I noticed that in the case when a network becomes available again, but when the modem registration status is sticking to anything but home, a manual cycle of Cellular_RFoff(), pause and Cellular_RFon() quickly reregisters the modem to the network. Without doing this, it can take a really long time (>30mins) before the modem re-registers itself.
So I implemented a mechanism that starts a timer when the RegisterUrcNetworkRegistrationEventCallback is triggered and the reported connection is not home. When the timer expires after a short while, a check is performed on the registration status and if it is still not home, a cycle of Cellular_RFoff()-pause(1s)-CellularRFon() is performed.
If there is reception again, the Cellular_RFon() will then quickly result in a state change to REGISTRATION_STATUS_REGISTERED_HOME.

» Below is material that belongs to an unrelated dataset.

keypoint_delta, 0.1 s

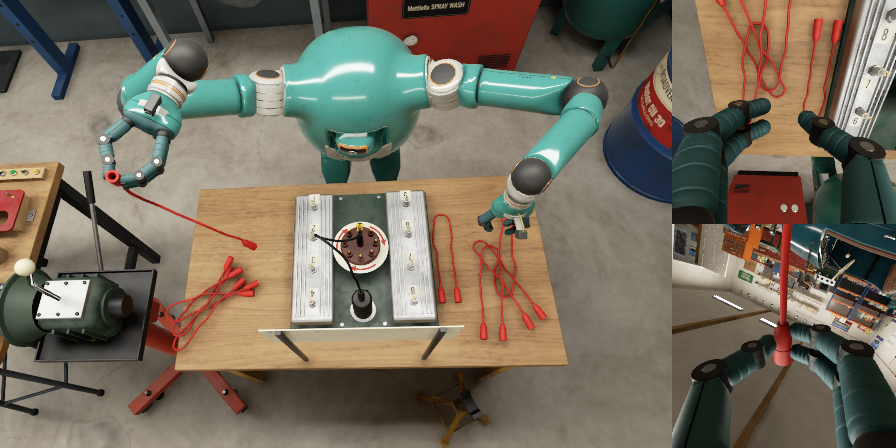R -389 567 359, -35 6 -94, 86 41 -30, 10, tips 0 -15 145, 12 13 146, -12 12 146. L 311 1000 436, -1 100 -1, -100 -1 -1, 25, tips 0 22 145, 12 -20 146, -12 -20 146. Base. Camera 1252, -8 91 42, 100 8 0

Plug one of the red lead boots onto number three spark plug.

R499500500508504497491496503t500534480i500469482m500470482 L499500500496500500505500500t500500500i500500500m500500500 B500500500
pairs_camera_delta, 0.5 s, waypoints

I also implemented a flag representing the registration status. Whenever the MQTTAgent returns an error the flag is raised, it also kicks off the timer which forces the re-registration. The flag is only lowered when the network state returns to REGISTRATION_STATUS_REGISTERED_HOME.
This flag is then in turn used to halt any socketconnect() calls, so when socketconnect() is called the function first waits for the right network state before attempting to connect the socket.
I have tested this mechanism in the scenario where halfway during an OTA job, I remove the antenna, simulating bad reception, and this works. The OTADemo then suspends the OTA Agent and disconnects the socket, waits for the network re-registration, makes a new TLS socket and resumes the agent successfully, leading to a successful OTA update.
There are still some other scenarios I need to test, for instance when the connection drops during different moments in the TLS setup after the socket is connected, so I’m not 100% sure yet this is the final solution.
I do feel like what I came up with is a bodged solution for a fundamental core problem that should have already been addressed in the libraries I’m using.
Any opinions here on this?